Public lecture by Dr Roland Martin

11 July 2017


Image: Gravity Bouguer anomalies in the Pyrenees computed using Spectral Element method

Numerical Modelling and Imaging in Geophysics at Different Scales: applications to the Pyrenees chain and the subsurface/laboratory scale

Dr Roland Martin, senior research scientist, National Centre for Scientific Research (CNRS)

In this lecture Dr Martin presented different high order numerical tools using finite-difference or finite element approaches to propagate seismic waves in a wide variety of Earth structures at different scales in order, in the near future, to couple them through different physics related to different frequency content of the sources involved.

He discussed two applications that could be linked in the future: the Pyrenees chain imaging at moderate source frequencies and wet/dry (non-)linear viscoelastic wave modelling in wet/dry/non-consolidated granular materials in the near surface.

Dr Martin presented a hybrid inversion method that allows us to image density distributions at the regional scale using both seismic and gravity data.

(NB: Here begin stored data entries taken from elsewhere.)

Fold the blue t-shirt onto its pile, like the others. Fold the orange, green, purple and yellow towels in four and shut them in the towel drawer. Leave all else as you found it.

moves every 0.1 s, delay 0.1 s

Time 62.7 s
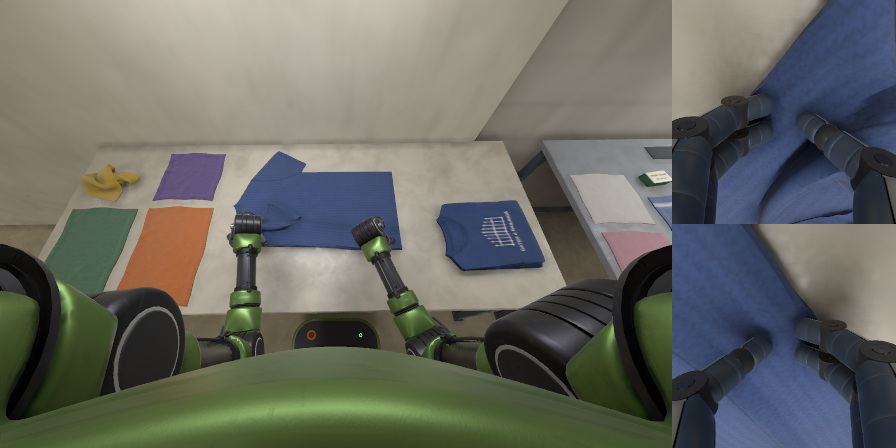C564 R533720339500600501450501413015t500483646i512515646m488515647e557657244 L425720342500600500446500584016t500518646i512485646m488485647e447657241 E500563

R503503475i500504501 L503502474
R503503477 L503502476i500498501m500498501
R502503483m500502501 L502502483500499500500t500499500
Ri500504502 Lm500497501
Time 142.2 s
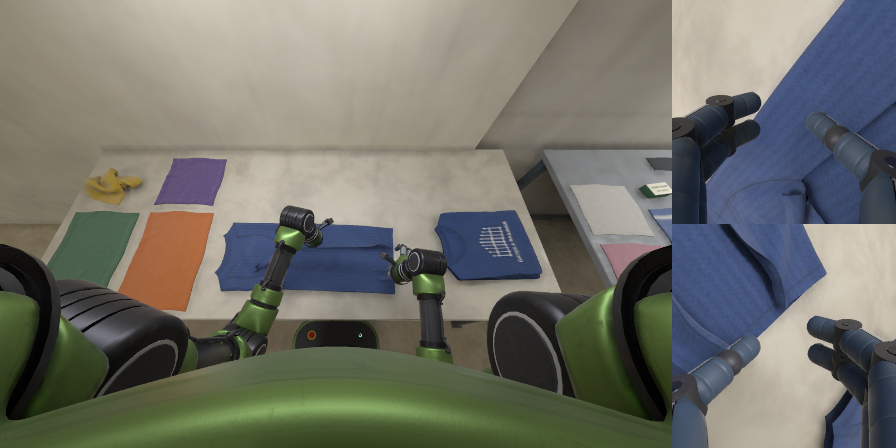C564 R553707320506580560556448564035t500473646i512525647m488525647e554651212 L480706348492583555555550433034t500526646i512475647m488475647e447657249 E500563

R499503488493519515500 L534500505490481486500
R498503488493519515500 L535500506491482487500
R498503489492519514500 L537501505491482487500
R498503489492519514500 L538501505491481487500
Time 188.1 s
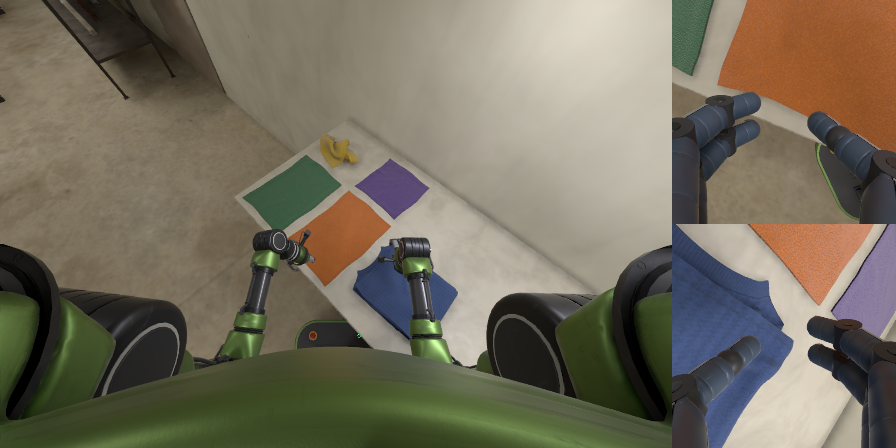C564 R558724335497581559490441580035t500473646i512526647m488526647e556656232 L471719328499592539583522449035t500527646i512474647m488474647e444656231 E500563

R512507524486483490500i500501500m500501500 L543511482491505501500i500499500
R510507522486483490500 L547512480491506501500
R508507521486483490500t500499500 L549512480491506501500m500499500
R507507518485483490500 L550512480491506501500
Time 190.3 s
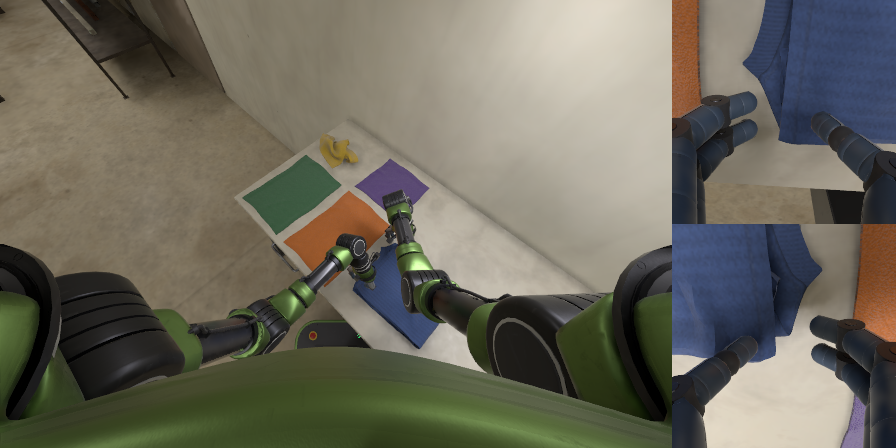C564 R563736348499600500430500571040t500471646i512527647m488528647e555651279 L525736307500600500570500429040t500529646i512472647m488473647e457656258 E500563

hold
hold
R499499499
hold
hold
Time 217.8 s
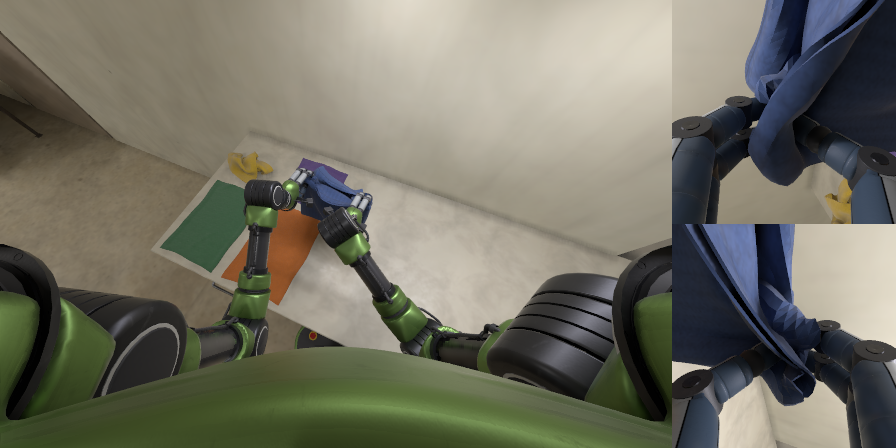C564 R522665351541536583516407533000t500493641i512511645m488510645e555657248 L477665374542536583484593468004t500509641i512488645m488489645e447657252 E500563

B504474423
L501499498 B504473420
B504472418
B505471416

One main goal is to obtain densities and seismic wave velocities (P and S) in the lithosphere with a fine resolution to get important constraints on the mineralogic composition and thermal state of the lithosphere. In the context of the Pyrenees (located between Spain and France), accurate Vp and Vs seismic velocity models are computed first on a 3D spectral element grid at the scale of the Pyrenees by inverting teleseismic full waveforms. In a second step, Vp velocities are mapped to densities using empirical relations to build an a priori density model. BGI and BRGM Bouguer gravity anomaly data sets are then inverted on the same 3D spectral element grid as the Vp model at a resolution of 1-2 km by using high-order numerical integration formulae. This procedure opens the possibility to invert both teleseismic and gravity data on the same finite-element grid. It can handle topography of the free surface in the same spectral-element distorted mesh that is used to solve the wave equation, without performing extra interpolations between different grids and models. WGS84 elliptical Earth curvature, SRTM or ETOPO1 topographies are used.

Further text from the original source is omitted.